What just happened (debrief)¶
You measured the adversarial robustness of a production-quality text classifier and watched a defense move one attack class but not others. Three takeaways:
Word-level attacks dominate. TextFooler / BERT-Attack achieve ~80% success against an undefended modern text classifier. This is the baseline production teams should expect; anything claiming "we defend against adversarial text" should be measured against these.
Input normalization is high-ROI but narrow. Catches char-level attacks; doesn't help against word/sentence-level. Layer with other defenses; don't claim it's sufficient.
Defense-in-depth is the only sustainable answer. Single defense, single classifier — fragile. Pipeline of classifier + normalization + adversarial training + non-ML signals — measurable robustness. The same pattern as image-attack defense.
Extension challenges (optional)¶
- Easy.

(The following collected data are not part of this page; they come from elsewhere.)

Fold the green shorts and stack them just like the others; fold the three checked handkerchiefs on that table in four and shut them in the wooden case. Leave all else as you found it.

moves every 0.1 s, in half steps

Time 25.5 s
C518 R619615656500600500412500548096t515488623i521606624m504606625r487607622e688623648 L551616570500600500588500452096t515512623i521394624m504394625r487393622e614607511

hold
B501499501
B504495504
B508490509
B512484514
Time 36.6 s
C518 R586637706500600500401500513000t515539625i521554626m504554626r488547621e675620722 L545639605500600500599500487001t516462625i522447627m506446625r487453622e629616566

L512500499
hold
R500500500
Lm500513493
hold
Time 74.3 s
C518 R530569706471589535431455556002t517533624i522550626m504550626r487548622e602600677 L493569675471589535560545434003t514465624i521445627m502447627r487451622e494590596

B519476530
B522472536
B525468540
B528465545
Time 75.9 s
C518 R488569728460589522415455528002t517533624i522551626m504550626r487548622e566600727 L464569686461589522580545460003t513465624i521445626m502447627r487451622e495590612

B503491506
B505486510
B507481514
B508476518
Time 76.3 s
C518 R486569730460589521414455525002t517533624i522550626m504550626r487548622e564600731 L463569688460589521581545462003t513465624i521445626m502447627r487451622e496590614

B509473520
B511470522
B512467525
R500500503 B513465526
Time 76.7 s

Run TextFooler against a different sentiment classifier (e.g., RoBERTa). Compare attack success.
- Medium. Adversarially-fine-tune the DistilBERT model on TextFooler-generated examples. Re-measure attack success.
- Hard. Implement a paraphrase attack (sentence-level). Compare to word-level TextFooler.
References¶
- L6.3.1, L6.5.1 (theory).
- Morris et al., TextAttack paper.
- Jin et al., TextFooler.
Provisioning spec (for lab platform admin)¶
Container base image: aisec/labs-base:0.1. textattack Python package required (add to pyproject.toml).
Additional pre-installed files:
- /workspace/ai-sec-course/scripts/lab6_7_target.py, lab6_7_normalize.py, lab6_7_normalized_classifier.py
Pre-cached models: distilbert-base-uncased-finetuned-sst-2-english (~250 MB).
Resource use: - RAM: ~4-6 GB. - CPU: TextAttack runs are slow on CPU (~10-20 min for 200 examples); GPU is much faster. - Wallclock: 50-80 min.
Notes: Same as L6.6 — GPU tier strongly recommended. CPU works.